Let \(X\) be a separable metric space and \(m\) a \(\sigma\)-finite Borel measure on \(X\). Let \(({\mathcal E},{\mathcal F})\) be a quasi-regular Dirichlet space on \(L^2(X;m)\) with associated diffusion process \({\mathbb M}=(X_t,P_x)\) having no killing inside. For a nonnegative quasi-continuous function \(\varphi\) belonging to \({\mathcal F}\) locally in the broad sense, let \(\tau\) be the exit time from \(X_\varphi=\{x \in X:0<\varphi(x)<\infty\}\).
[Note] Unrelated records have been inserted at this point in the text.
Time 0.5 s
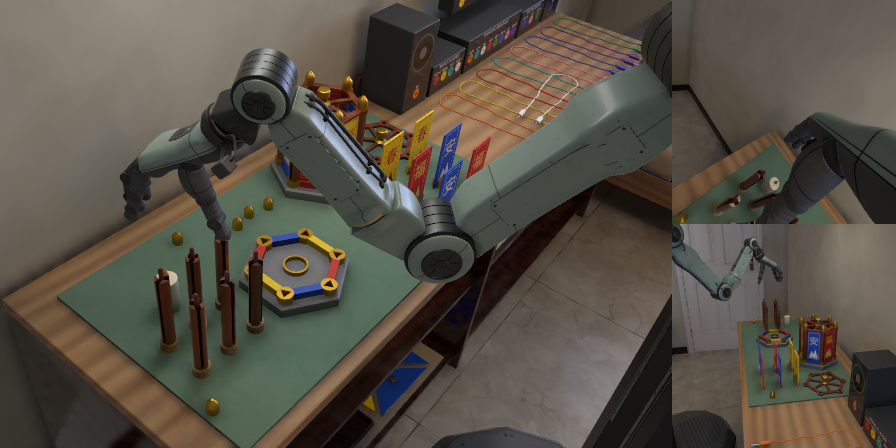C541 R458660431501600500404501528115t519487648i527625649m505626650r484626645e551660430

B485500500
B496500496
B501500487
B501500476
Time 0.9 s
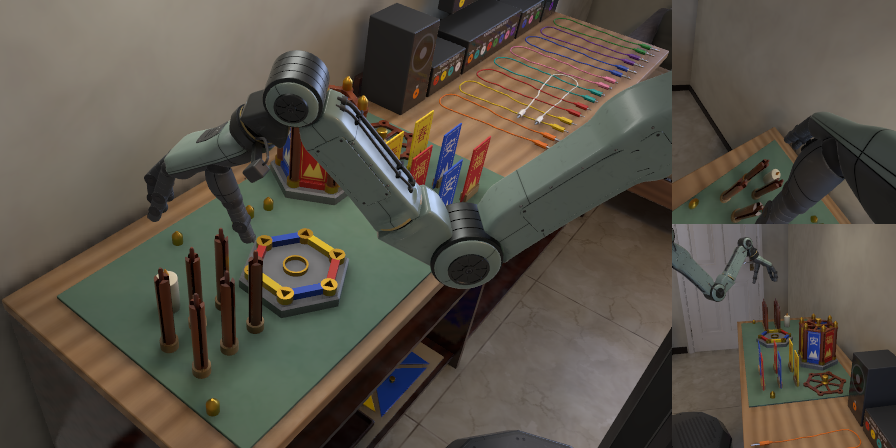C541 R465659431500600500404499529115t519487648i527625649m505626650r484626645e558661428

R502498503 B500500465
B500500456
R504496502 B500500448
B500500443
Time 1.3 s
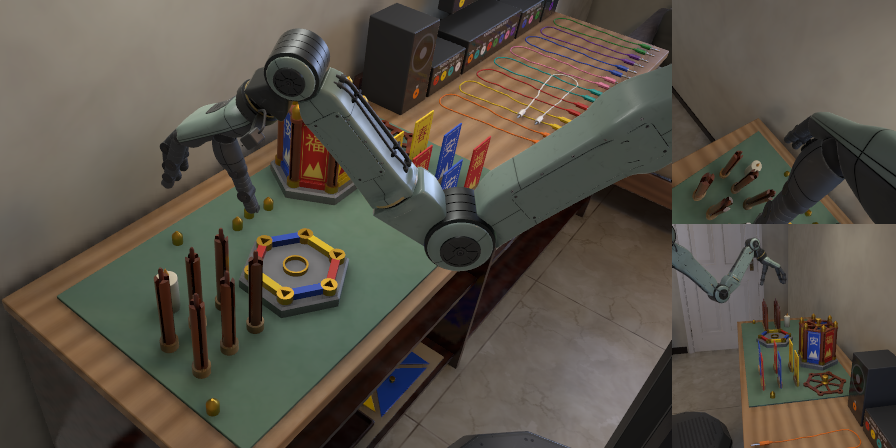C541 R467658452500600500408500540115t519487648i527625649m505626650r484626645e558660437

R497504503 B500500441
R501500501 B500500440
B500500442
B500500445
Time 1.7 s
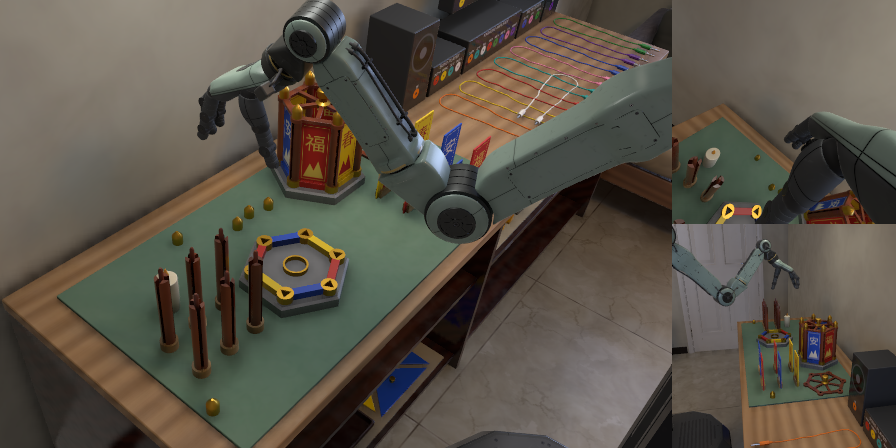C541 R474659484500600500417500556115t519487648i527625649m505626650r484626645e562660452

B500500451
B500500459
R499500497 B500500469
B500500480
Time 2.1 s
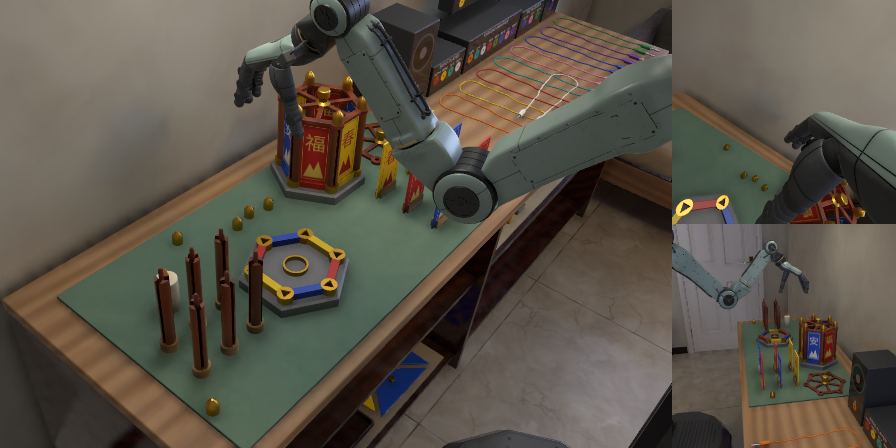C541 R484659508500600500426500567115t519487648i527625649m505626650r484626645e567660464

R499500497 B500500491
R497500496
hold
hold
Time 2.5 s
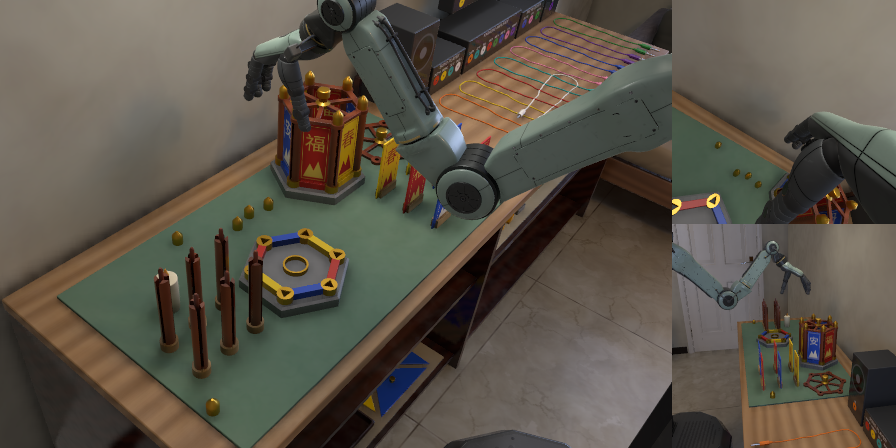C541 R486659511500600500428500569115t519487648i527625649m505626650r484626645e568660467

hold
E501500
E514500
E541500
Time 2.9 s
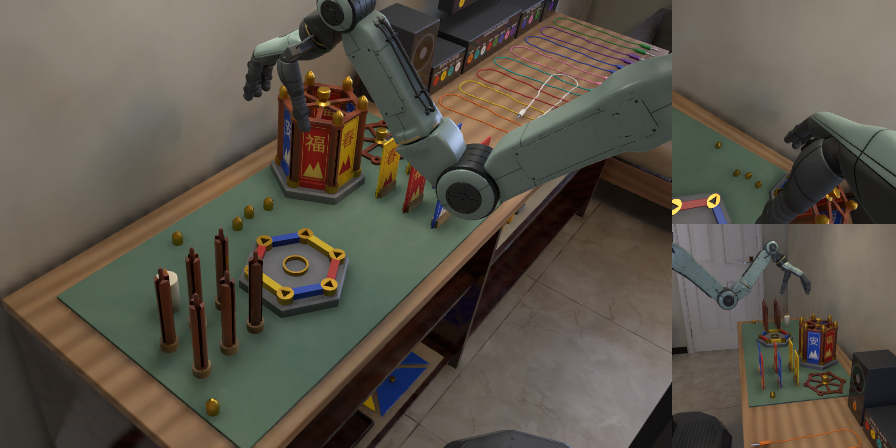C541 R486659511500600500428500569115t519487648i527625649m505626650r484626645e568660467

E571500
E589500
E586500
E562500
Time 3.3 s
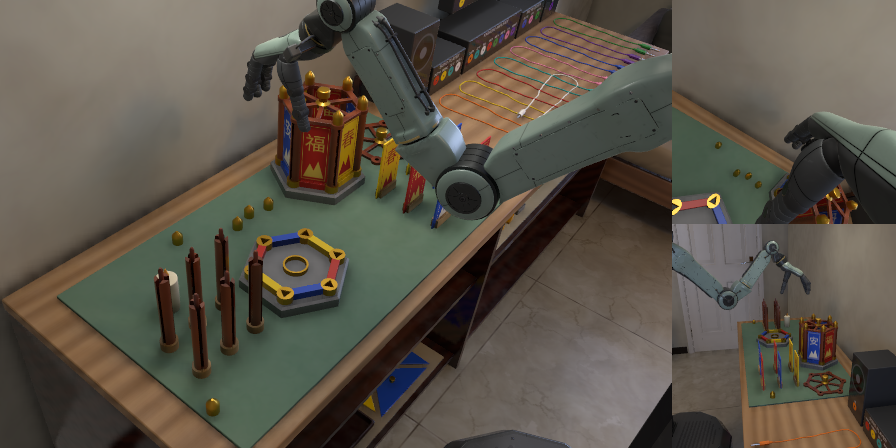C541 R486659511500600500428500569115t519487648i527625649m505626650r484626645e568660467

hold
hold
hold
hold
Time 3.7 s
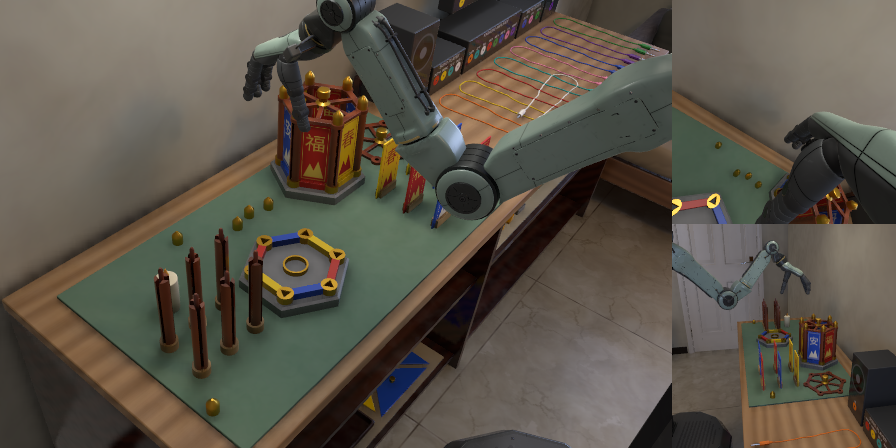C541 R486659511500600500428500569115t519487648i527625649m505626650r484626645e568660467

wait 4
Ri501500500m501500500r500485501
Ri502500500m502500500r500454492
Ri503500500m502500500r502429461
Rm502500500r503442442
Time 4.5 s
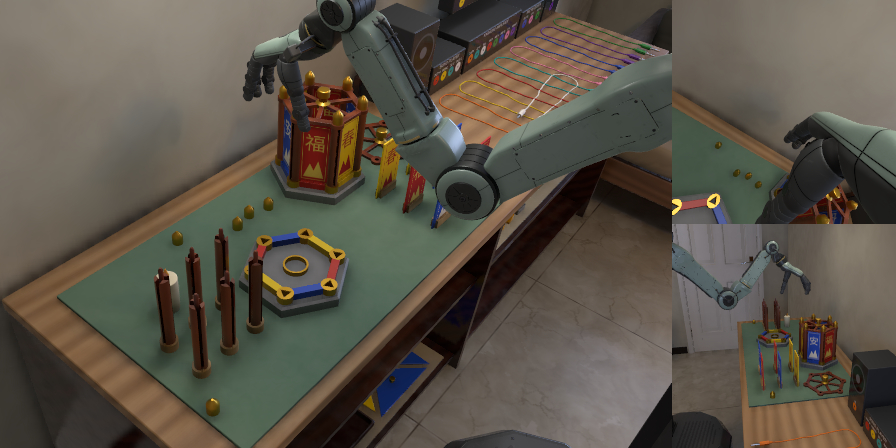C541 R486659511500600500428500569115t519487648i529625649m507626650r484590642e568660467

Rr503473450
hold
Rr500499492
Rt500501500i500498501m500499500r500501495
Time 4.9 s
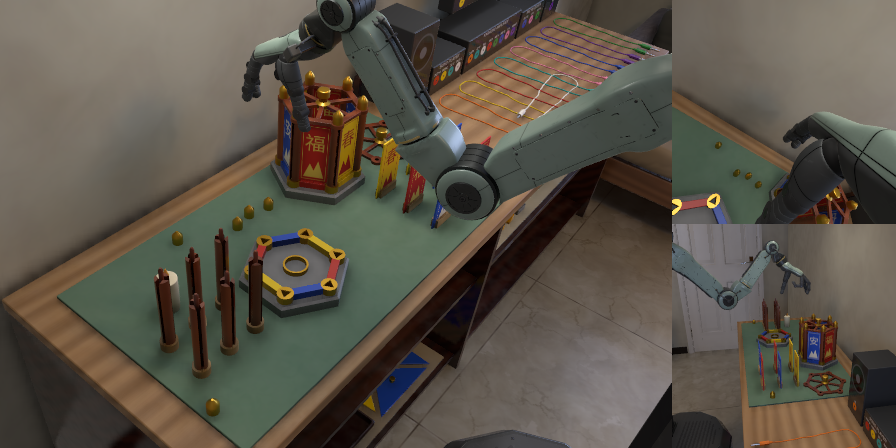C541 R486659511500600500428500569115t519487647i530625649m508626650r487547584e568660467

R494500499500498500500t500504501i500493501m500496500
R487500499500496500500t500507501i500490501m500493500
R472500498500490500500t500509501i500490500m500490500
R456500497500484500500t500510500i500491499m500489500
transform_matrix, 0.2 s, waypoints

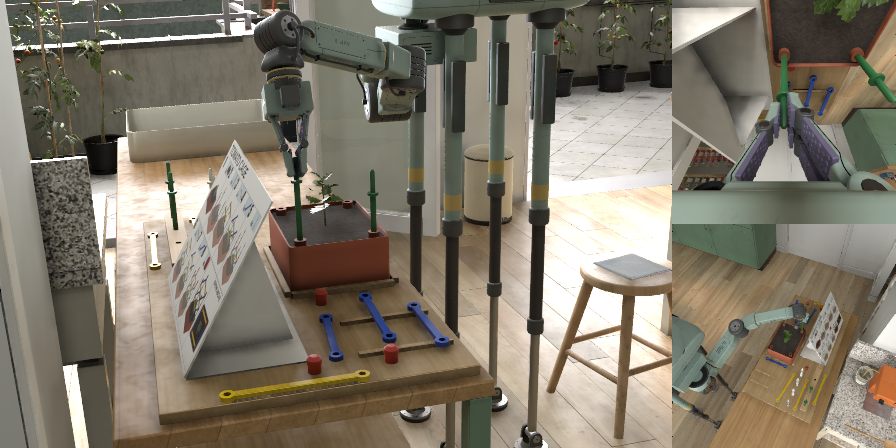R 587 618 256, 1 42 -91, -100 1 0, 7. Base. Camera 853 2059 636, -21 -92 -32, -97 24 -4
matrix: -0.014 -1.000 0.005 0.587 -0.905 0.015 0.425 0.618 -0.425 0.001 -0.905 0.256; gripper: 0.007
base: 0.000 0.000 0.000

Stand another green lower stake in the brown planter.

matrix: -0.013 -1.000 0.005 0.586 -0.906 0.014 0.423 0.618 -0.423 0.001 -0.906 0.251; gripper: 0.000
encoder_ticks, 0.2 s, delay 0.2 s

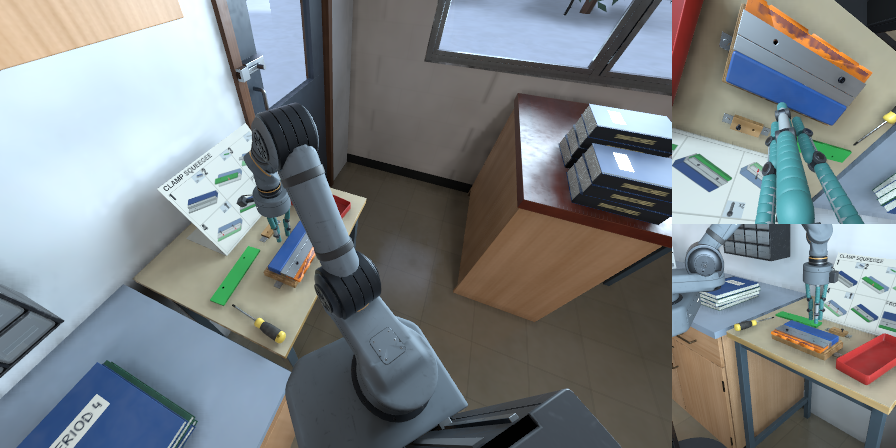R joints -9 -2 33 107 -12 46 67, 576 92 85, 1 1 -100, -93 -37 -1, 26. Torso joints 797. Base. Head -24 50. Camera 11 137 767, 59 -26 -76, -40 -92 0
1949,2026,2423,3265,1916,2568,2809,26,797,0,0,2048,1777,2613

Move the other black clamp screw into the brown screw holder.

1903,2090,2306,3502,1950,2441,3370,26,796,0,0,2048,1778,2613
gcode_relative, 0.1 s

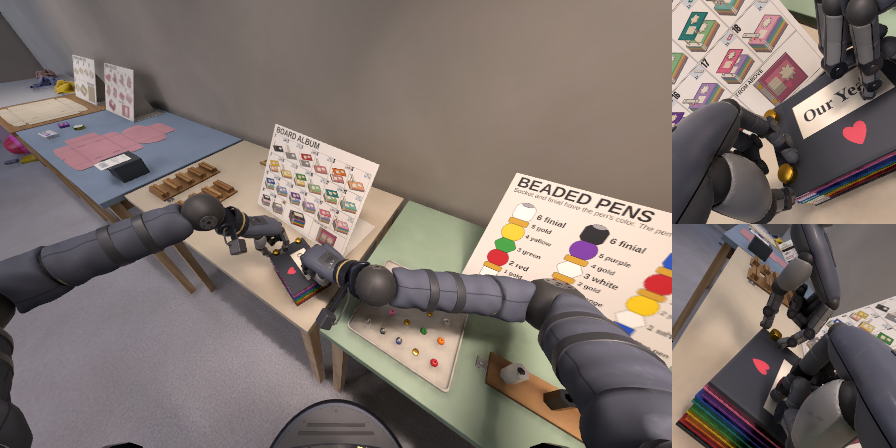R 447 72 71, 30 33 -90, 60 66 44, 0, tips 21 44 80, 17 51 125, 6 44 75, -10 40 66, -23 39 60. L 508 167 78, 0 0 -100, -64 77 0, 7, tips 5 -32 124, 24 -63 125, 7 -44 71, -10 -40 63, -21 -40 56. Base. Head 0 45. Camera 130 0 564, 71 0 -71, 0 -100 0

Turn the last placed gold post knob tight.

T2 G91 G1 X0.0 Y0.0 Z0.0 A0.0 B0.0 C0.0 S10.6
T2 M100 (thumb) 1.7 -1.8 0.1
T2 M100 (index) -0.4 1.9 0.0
Denote by \({\mathbb M}^\varphi=(X_t,P^\varphi_x)\) the process on \(X_\varphi\) transformed by the multiplicative functional \(L^{[\varphi]}_t= \exp[M^{[\log \varphi]}_t-{1 \over 2} \langle M^{[\log \varphi]}\rangle_t] I_{\{t \leq \tau\}}\). The main purpose of this paper is to give the recurrence and conservativeness criteria of \({\mathbb M}^\varphi\) by using the growth of the volume of the ball determined by the intrinsic metric. The criteria given in this paper are generalizations of those given in the \(C_0\)-regular case by \textit{K.-Th. Sturm} [J. Reine Angew. Math. 456, 173-196 (1994; Zbl 0806.53041)] and \textit{H. Ôkura} [in: Dirichlet forms and stochastic processes, 291-303 (1995; Zbl 0840.60071)]. Some examples which cannot be covered by the framework of the regular Dirichlet spaces are also given.